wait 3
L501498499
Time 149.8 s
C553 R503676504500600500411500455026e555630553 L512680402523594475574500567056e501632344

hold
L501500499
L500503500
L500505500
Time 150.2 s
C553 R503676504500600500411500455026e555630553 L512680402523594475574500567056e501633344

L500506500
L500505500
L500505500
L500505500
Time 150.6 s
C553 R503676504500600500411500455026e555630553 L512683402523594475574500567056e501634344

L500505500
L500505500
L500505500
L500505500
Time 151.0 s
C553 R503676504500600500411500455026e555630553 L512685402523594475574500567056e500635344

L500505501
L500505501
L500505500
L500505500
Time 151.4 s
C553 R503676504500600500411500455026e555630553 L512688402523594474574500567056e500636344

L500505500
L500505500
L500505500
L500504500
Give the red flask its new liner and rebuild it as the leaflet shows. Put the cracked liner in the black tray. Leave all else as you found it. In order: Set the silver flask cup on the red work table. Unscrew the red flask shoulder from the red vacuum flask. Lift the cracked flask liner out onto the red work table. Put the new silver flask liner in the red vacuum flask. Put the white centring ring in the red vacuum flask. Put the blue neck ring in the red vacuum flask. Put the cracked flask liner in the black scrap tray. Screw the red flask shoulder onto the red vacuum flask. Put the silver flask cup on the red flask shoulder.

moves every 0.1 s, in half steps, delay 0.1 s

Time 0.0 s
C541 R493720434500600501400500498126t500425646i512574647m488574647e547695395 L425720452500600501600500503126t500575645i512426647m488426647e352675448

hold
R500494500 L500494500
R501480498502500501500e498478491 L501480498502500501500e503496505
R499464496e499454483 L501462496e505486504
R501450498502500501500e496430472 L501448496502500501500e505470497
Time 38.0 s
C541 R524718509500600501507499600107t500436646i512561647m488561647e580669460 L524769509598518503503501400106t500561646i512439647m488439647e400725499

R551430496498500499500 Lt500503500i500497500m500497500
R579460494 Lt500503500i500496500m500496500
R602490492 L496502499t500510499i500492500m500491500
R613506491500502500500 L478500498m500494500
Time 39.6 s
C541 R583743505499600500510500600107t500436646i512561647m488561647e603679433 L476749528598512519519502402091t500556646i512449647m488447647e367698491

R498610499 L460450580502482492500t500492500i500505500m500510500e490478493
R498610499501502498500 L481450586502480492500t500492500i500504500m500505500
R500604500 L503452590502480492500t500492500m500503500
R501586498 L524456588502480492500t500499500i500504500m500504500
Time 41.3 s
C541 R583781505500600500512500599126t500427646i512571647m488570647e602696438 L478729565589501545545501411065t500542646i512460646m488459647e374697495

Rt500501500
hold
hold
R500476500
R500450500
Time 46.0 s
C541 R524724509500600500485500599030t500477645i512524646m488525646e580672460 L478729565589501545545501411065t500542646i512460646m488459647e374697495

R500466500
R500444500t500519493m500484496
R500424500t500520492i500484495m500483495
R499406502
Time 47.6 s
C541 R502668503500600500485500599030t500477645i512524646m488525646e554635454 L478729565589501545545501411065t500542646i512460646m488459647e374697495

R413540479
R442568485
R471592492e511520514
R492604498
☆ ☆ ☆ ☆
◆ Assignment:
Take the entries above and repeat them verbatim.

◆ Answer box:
wait 3
L501498499
Time 149.8 s
C553 R503676504500600500411500455026e555630553 L512680402523594475574500567056e501632344

hold
L501500499
L500503500
L500505500
Time 150.2 s
C553 R503676504500600500411500455026e555630553 L512680402523594475574500567056e501633344

L500506500
L500505500
L500505500
L500505500
Time 150.6 s
C553 R503676504500600500411500455026e555630553 L512683402523594475574500567056e501634344

L500505500
L500505500
L500505500
L500505500
Time 151.0 s
C553 R503676504500600500411500455026e555630553 L512685402523594475574500567056e500635344

L500505501
L500505501
L500505500
L500505500
Time 151.4 s
C553 R503676504500600500411500455026e555630553 L512688402523594474574500567056e500636344

L500505500
L500505500
L500505500
L500504500
Give the red flask its new liner and rebuild it as the leaflet shows. Put the cracked liner in the black tray. Leave all else as you found it. In order: Set the silver flask cup on the red work table. Unscrew the red flask shoulder from the red vacuum flask. Lift the cracked flask liner out onto the red work table. Put the new silver flask liner in the red vacuum flask. Put the white centring ring in the red vacuum flask. Put the blue neck ring in the red vacuum flask. Put the cracked flask liner in the black scrap tray. Screw the red flask shoulder onto the red vacuum flask. Put the silver flask cup on the red flask shoulder.

moves every 0.1 s, in half steps, delay 0.1 s

Time 0.0 s
C541 R493720434500600501400500498126t500425646i512574647m488574647e547695395 L425720452500600501600500503126t500575645i512426647m488426647e352675448

hold
R500494500 L500494500
R501480498502500501500e498478491 L501480498502500501500e503496505
R499464496e499454483 L501462496e505486504
R501450498502500501500e496430472 L501448496502500501500e505470497
Time 38.0 s
C541 R524718509500600501507499600107t500436646i512561647m488561647e580669460 L524769509598518503503501400106t500561646i512439647m488439647e400725499

R551430496498500499500 Lt500503500i500497500m500497500
R579460494 Lt500503500i500496500m500496500
R602490492 L496502499t500510499i500492500m500491500
R613506491500502500500 L478500498m500494500
Time 39.6 s
C541 R583743505499600500510500600107t500436646i512561647m488561647e603679433 L476749528598512519519502402091t500556646i512449647m488447647e367698491

R498610499 L460450580502482492500t500492500i500505500m500510500e490478493
R498610499501502498500 L481450586502480492500t500492500i500504500m500505500
R500604500 L503452590502480492500t500492500m500503500
R501586498 L524456588502480492500t500499500i500504500m500504500
Time 41.3 s
C541 R583781505500600500512500599126t500427646i512571647m488570647e602696438 L478729565589501545545501411065t500542646i512460646m488459647e374697495

Rt500501500
hold
hold
R500476500
R500450500
Time 46.0 s
C541 R524724509500600500485500599030t500477645i512524646m488525646e580672460 L478729565589501545545501411065t500542646i512460646m488459647e374697495

R500466500
R500444500t500519493m500484496
R500424500t500520492i500484495m500483495
R499406502
Time 47.6 s
C541 R502668503500600500485500599030t500477645i512524646m488525646e554635454 L478729565589501545545501411065t500542646i512460646m488459647e374697495

R413540479
R442568485
R471592492e511520514
R492604498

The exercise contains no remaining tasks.